The Cross-Beta DB is a database focused on gathering naturally occurring-cross-beta-forming amyloids into one place.
All data present in it have shown experimental proof of cross-beta structure formation following the later criteria.
The main purpose of the database is to provide data for training and benchmarking of new amyloid prediction models (see
Cross-Beta predictor).
But it also includes data about experimental conditions and other information for general usage. All entries of the
database are downloadable individually or by group. The benchmark set and other database versions used can be download in the
"Download" section.
The full description of all the variables present in the database and accessible by downloading one or several entries is available
Here.
For more information about how to use the database interface and all the features in it, check the
"Tutorial" section.
Due to a shift in environmental conditions or other factors, certain soluble proteins undergo aggregation,
resulting in the formation of clumps of amyloid fibrils. Understanding of this phenomenon is of paramount
importance due to its association with various diseases including Alzheimer's disorder as well as an increasingly
abundant data on its functional roles. Numerous studies have demonstrated that the propensity to form amyloids
is coded by the amino acid sequence and this finding paved the way for the development of several computational
predictors of amyloidogenicity. The ultimate objective of computational methods is to accurately predict the
formation of disease-related and functionally relevant amyloids that occur in vivo. These amyloid fibrils are
known to form a very specific “cross-beta structure” by protein regions longer than about 15 residues. Remarkably,
despite the significance of naturally occurring amyloids, there had been a lack of datasets specifically dedicated
to them. Hence, we built Cross-Beta DB, a database composed of cross-beta amyloids formed in the natural conditions.

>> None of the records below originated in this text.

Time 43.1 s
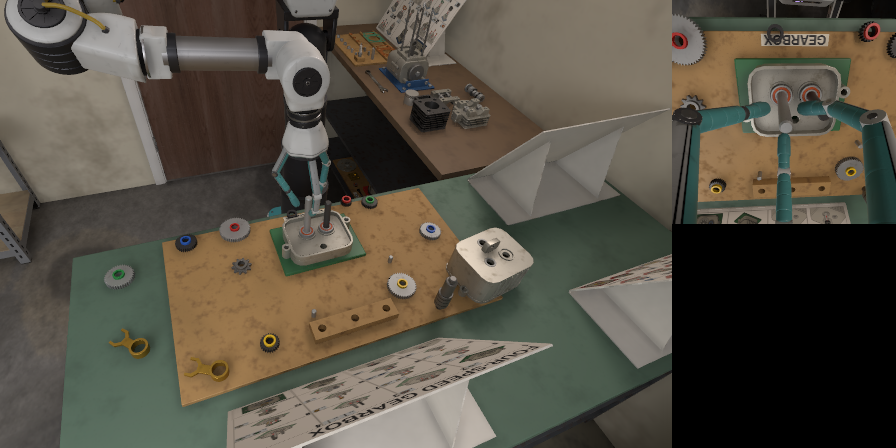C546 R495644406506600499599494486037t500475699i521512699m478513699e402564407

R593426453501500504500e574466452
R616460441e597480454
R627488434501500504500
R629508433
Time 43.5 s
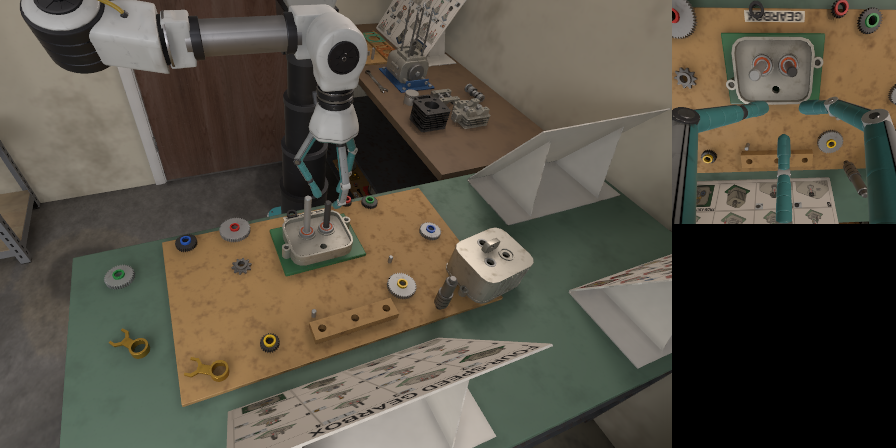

This database is expected to be indispensable for benchmarking amyloid predictors. Moreover, as machine learning is
demonstrating its high potential in various fields, we used Cross-Beta DB to train several such algorithms. Their
benchmark revealed that Cross-Beta RF Predictor, developed on the basis of the random forest algorithm demonstrates
the best performance. The benchmark results also demonstrate superior performance of Cross-Beta RF Predictor over
the other existing methods, fostering high expectations for an improved prediction of naturally occurring amyloids.